Stevie lässt sich auch nichts vormachen. Am Anfang dachte ich noch, dass Stevie ganz schön frech ist. Aber mittlerweile kenne ich sie besser und weiß, dass sie im Grunde ein herzensguter Mensch ist. Sie lässt sich von Niemanden etwas einreden und ist stets auf das Wohl ihrer Mitmenschen bedacht. Manchmal glaube ich, dieses geht ihr über alles. Selbst über ihre eigene Gesundheit und ihr eigenes Befinden.
Gestern war eine Arbeitskollegin von ihr zu Besuch. Ihr Name war Grace. Diese Grace erkundigte sich natürlich nach Stevies Befinden und hatte einen so mitleidigen Ausdruck im Gesicht, als sie Stevie sah. Auch wanderten Grace´ blaue Augen auf meine Person und ich glaube, sie hat sich ganz schön erschrocken. Wahrscheinlich ist sie nicht oft im Krankenhaus.
So wie ich es mitbekommen hatte, ist Grace eine von Stevies engsten Freundinnen. Bin mir nicht sicher, aber mir kam es so vor.

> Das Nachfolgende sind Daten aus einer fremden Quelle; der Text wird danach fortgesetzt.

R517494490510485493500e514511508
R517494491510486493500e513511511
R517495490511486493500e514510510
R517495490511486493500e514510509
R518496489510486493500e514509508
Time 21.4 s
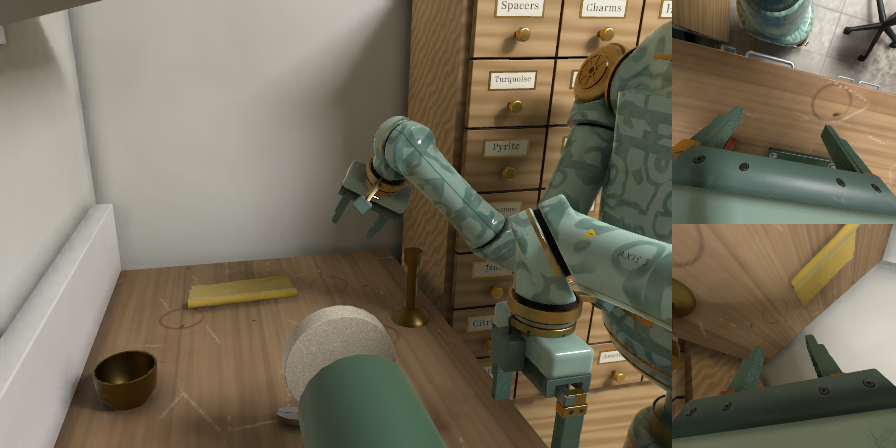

Jedenfalls stellte sich heraus, dass Grace Kummer hat. Was Stevie natürlich sofort bemerkte. Sie hat zu ihrer Freundin dann gesagt, sie solle nicht um den heißen Brei herum reden und ihr nicht weismachen, sie sähe gut aus. Ich muss aufpassen, dass ich nicht zu laut lache und Stevie damit aufwecke. Ich sag ja, vor Stevie kann man nichts geheim halten. Sie braucht dich nur anzusehen und sofort weiß sie, ob es dir gut oder schlecht geht. Ob du die Wahrheit oder die Unwahrheit sagst. Natürlich ist Stevie sofort aus ihrem Bett gesprungen und hat ihre Freundin aus dem Zimmer gezogen. Das sah so lustig aus. Grace´ Gesicht hättest du sehen sollen. Sie sah aus wie ein begossener Pudel.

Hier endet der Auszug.